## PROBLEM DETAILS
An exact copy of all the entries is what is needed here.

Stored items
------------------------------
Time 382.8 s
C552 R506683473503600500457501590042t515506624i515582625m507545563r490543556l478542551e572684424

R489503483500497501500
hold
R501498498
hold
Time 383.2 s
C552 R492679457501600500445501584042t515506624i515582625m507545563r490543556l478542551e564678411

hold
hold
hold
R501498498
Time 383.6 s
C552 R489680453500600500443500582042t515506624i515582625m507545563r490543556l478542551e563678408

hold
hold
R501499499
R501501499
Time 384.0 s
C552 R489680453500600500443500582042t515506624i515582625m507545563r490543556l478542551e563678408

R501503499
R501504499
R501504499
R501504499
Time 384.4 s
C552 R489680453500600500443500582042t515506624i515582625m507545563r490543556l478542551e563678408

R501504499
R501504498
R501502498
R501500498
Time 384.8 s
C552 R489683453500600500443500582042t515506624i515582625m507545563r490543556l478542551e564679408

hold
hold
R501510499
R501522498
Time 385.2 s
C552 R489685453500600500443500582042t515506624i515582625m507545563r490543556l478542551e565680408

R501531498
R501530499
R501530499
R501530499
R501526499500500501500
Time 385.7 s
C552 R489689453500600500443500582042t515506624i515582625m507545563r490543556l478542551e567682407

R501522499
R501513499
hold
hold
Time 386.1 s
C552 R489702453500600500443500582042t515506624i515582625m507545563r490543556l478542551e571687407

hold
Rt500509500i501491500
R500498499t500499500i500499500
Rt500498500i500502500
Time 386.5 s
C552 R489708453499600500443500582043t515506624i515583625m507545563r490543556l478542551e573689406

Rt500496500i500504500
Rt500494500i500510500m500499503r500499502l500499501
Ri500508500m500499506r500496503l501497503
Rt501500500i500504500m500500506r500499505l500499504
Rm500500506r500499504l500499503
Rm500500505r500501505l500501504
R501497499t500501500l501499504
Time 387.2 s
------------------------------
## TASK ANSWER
Time 382.8 s
C552 R506683473503600500457501590042t515506624i515582625m507545563r490543556l478542551e572684424

R489503483500497501500
hold
R501498498
hold
Time 383.2 s
C552 R492679457501600500445501584042t515506624i515582625m507545563r490543556l478542551e564678411

hold
hold
hold
R501498498
Time 383.6 s
C552 R489680453500600500443500582042t515506624i515582625m507545563r490543556l478542551e563678408

hold
hold
R501499499
R501501499
Time 384.0 s
C552 R489680453500600500443500582042t515506624i515582625m507545563r490543556l478542551e563678408

R501503499
R501504499
R501504499
R501504499
Time 384.4 s
C552 R489680453500600500443500582042t515506624i515582625m507545563r490543556l478542551e563678408

R501504499
R501504498
R501502498
R501500498
Time 384.8 s
C552 R489683453500600500443500582042t515506624i515582625m507545563r490543556l478542551e564679408

hold
hold
R501510499
R501522498
Time 385.2 s
C552 R489685453500600500443500582042t515506624i515582625m507545563r490543556l478542551e565680408

R501531498
R501530499
R501530499
R501530499
R501526499500500501500
Time 385.7 s
C552 R489689453500600500443500582042t515506624i515582625m507545563r490543556l478542551e567682407

R501522499
R501513499
hold
hold
Time 386.1 s
C552 R489702453500600500443500582042t515506624i515582625m507545563r490543556l478542551e571687407

hold
Rt500509500i501491500
R500498499t500499500i500499500
Rt500498500i500502500
Time 386.5 s
C552 R489708453499600500443500582043t515506624i515583625m507545563r490543556l478542551e573689406

Rt500496500i500504500
Rt500494500i500510500m500499503r500499502l500499501
Ri500508500m500499506r500496503l501497503
Rt501500500i500504500m500500506r500499505l500499504
Rm500500506r500499504l500499503
Rm500500505r500501505l500501504
R501497499t500501500l501499504
Time 387.2 s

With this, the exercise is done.